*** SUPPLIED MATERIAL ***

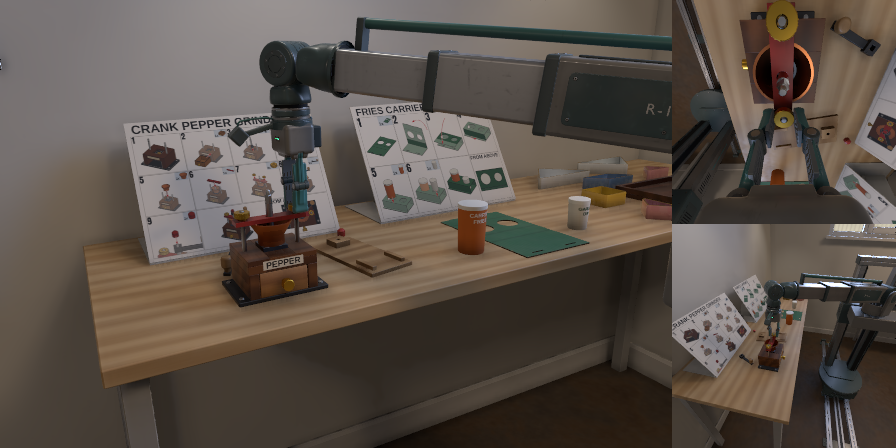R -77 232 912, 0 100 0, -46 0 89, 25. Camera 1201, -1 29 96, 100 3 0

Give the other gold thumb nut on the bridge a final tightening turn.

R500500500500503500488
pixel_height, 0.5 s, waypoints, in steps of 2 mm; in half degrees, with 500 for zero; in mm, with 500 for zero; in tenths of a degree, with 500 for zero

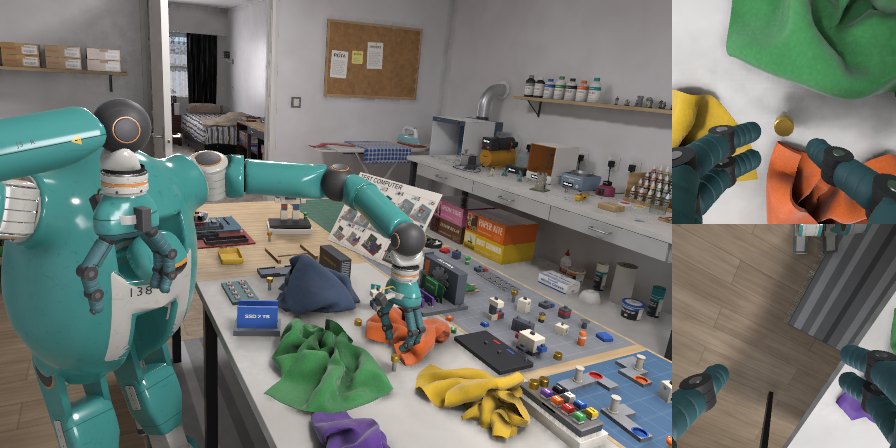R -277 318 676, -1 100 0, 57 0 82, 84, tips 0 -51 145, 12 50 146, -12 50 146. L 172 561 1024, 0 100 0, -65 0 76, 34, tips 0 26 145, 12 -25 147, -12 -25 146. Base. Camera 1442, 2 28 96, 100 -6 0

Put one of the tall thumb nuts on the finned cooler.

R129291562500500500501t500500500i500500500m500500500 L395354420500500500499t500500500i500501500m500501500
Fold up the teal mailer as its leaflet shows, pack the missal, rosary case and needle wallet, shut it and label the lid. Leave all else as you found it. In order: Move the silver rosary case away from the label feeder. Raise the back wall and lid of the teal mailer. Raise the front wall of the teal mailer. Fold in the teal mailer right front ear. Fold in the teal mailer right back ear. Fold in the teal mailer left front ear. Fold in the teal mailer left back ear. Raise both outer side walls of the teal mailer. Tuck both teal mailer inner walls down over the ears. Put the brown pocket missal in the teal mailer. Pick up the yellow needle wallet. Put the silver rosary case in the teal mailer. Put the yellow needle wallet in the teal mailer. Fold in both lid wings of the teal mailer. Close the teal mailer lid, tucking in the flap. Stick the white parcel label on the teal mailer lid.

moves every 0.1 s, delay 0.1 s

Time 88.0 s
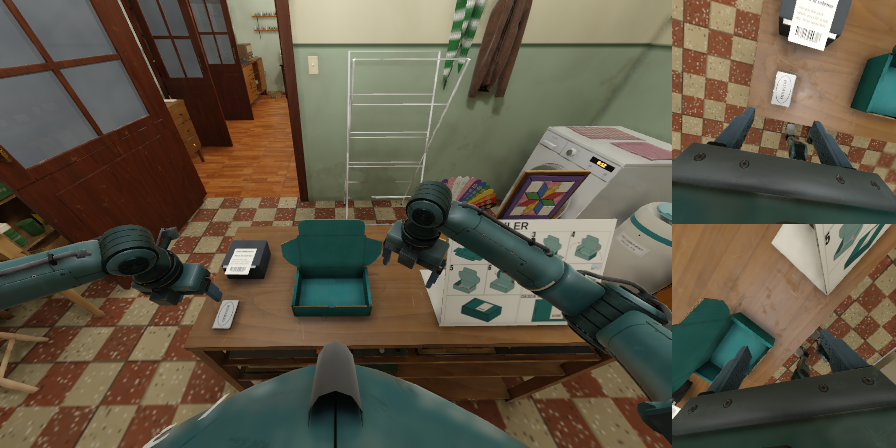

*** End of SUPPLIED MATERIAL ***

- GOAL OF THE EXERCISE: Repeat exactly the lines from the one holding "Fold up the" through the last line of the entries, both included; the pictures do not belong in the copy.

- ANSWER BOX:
Fold up the teal mailer as its leaflet shows, pack the missal, rosary case and needle wallet, shut it and label the lid. Leave all else as you found it. In order: Move the silver rosary case away from the label feeder. Raise the back wall and lid of the teal mailer. Raise the front wall of the teal mailer. Fold in the teal mailer right front ear. Fold in the teal mailer right back ear. Fold in the teal mailer left front ear. Fold in the teal mailer left back ear. Raise both outer side walls of the teal mailer. Tuck both teal mailer inner walls down over the ears. Put the brown pocket missal in the teal mailer. Pick up the yellow needle wallet. Put the silver rosary case in the teal mailer. Put the yellow needle wallet in the teal mailer. Fold in both lid wings of the teal mailer. Close the teal mailer lid, tucking in the flap. Stick the white parcel label on the teal mailer lid.

moves every 0.1 s, delay 0.1 s

Time 88.0 s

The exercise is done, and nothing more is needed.